Дама в кассе — маленькая и седая. Она берет доллар через узенькую дверцу. Через такие дверцы входят и выходят зверьки в Отделении мелких млекопитающих. Касса весело трещит, радуясь деньгам. Четвертак, десять, пять и маленькая чашечка — разве это сорок центов? Вот так раз, вместо паровоза или автомобиля — чашечка! Он хватает деньги, оставляет в кассе чашечку и выбегает с коробкой под мышкой. «Мама скажет, что я очень долго ходил». Он идет домой, глядя перед собой, переживая грубое обращение блондинки.
— За конфетами ходили? — спросил белобрысый рассыльный.
— Приходите потом, я вам дам, — шепнул Джимми, проходя.
Медные палки на ступеньках звенели, когда он на ходу задевал их ногами.

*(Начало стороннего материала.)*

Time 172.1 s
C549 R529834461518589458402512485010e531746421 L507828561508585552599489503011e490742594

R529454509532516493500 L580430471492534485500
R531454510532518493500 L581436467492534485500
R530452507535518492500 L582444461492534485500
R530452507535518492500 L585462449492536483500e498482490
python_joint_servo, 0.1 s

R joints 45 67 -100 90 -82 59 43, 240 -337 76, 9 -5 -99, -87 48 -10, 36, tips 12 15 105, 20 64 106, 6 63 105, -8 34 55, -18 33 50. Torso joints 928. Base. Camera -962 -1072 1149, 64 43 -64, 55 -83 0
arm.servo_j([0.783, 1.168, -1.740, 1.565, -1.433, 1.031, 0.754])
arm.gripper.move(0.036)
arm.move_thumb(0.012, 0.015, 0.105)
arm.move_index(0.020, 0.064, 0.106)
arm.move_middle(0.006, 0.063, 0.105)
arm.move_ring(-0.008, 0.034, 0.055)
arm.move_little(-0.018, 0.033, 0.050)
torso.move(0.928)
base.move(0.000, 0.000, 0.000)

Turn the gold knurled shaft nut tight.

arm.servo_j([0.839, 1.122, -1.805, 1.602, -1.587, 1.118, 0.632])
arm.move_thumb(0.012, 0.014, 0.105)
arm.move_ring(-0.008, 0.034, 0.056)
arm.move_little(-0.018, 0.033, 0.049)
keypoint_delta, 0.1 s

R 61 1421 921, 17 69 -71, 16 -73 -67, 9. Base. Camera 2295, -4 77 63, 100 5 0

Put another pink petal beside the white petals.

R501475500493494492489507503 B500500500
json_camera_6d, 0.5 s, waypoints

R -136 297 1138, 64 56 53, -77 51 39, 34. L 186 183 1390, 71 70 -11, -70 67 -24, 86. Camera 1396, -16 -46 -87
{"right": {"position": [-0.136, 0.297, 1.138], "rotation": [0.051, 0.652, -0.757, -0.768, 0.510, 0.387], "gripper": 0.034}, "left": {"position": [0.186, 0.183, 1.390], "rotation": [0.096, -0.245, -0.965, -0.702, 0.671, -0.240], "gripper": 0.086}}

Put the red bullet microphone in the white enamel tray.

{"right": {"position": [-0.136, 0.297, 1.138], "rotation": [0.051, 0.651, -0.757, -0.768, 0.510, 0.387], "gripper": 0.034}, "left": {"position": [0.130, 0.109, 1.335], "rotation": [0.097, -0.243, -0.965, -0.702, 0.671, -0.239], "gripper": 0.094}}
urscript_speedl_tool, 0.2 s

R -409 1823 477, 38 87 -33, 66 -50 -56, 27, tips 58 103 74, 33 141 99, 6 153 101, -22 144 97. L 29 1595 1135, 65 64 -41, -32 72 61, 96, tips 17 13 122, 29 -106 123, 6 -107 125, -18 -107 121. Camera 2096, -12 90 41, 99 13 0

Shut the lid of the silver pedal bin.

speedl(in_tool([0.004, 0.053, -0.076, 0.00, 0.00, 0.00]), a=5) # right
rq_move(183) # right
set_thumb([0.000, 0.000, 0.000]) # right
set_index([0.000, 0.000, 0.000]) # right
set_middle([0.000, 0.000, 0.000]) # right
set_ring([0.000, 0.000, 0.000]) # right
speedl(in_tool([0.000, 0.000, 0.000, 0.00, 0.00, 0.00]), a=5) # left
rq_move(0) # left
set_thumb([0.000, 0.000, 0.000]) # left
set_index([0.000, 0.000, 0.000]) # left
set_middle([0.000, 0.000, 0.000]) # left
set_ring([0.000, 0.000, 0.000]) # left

Перед шоколадно-коричневой дверью, на которой белыми эмалевыми цифрами было написано 503, он вспомнил о своих калошах. Он поставил конфеты на пол и напялил калоши на мокрые ботинки. К счастью, мамочка не ждала его, хотя дверь была открыта. Может быть, она увидела его в окно.
— Мама!
В гостиной ее не было. Он испугался. «Она вышла. Она ушла».
— Мама!
— Иди сюда, дорогой, — долетел ее слабый голос из спальни.
Он бросил кепи, дождевик и быстро вбежал.
— Мамочка, что случилось?
— Ничего, дитя мое… У меня головная боль, страшная головная боль. Намочи платок одеколоном и положи мне его аккуратненько на голову, но только, дорогой, не попади им в глаз, как в прошлый раз.
Она лежала на кровати, в небесно-голубом вышитом капоте. Лицо у нее было лиловато-бледное. Шелковое розовое платье висело на стуле, на полу валялся корсет с розовыми ленточками. Джимми аккуратно положил платок на ее лоб. Острый запах одеколона щекотал ему ноздри, когда он нагибался над ней.
— Как приятно! — раздался ее слабый голос. — Дорогой, вызови тетю Эмили, Риверсайд семьдесят шесть — пятьдесят девять, и спроси ее, не может ли она зайти сегодня. Я хочу с ней поговорить. Ох, у меня лопается голова…
С сильно бьющимся сердцем и затуманенными глазами он пошел к телефону. Голос тети Эмили раздался в трубке неожиданно скоро.
— Тетя Эмили, мама больна, она хочет, чтобы вы приехали… Сейчас придет, мамочка дорогая! — прокричал он. — Как хорошо! Она сейчас придет.
Он вернулся в комнату матери, ступая на цыпочках, поднял с пола корсет и платье и убрал их в шкаф.
— Дорогой, — раздался ее слабый голос, — вынь шпильки из моих волос, мне больно от них. Мальчик милый, у меня такое чувство, будто у меня раскалывается голова. — Он осторожно вынимал шпильки из ее каштановых волос, еще более шелковистых, чем ее платье. — Не надо, мне больно!